To generate standard test signals at each input of circuit under test (CUT), a chain of buffers are used. The transistors of these buffers are sized such that their output resembles standard CMOS signal [1, 2]. For functionality verification, and measurement of worst case delay and worst case power, we have used the standard input vectors as suggested in [8, 9], and discussed in section 5.

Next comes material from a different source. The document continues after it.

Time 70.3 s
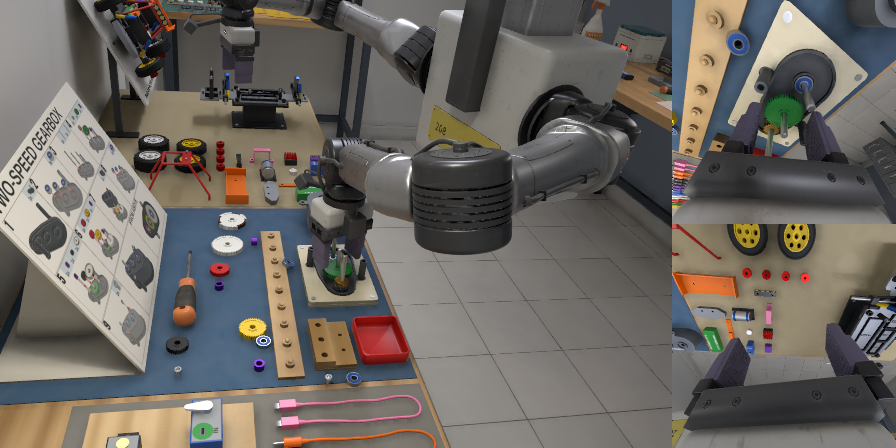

The AL-1, AL-2 and AL-3 are the CUTs, simulated under identical PVT conditions to compare their power, delay, and PDP performance metrics. The performance metrics for the 3 circuits are compared through parameterization of the $V_{D D}$ and $\mathrm{C}_{\mathrm{L}}$, discussed in next section.

### 4.2 Transistor Sizing

The $W / L_{g}$ ratios, of the N/PMOS transistors are indicated next to each transistor, in Fig. 1(c), 1(d), and Fig. 2(b). We have adopted the transistor sizing methodology as suggested in [6, 8, 9]. The steps of this methodology are given as follows;
a) Set all the NMOS transistors to the minimum size. If there were $n$ transistors connected in series, then size (W) of each transistor within the chain to $n$ times the original NMOS transistor size.
b) Set all the $P M O S$ transistors to double the minimum size (to compensate for the mobility difference between NMOS and PMOS transistors). If there are $p$ transistors connected in series, then size each of these transistor in the chain to $p$ times the original PMOS transistor size.
c) Simulate the circuit with an input pattern to cover all input combinations, as discussed later.
d) Figure out the switching transition in $\mathrm{S}_{\mathrm{i}}$ and $\mathrm{C}_{\mathrm{i}+1}$ output variables with the highest propagation delay, and resize the transistor (widths) in this critical path.
Repeat the steps (c) and (d) until no longer improvement is attained for the propagation delay.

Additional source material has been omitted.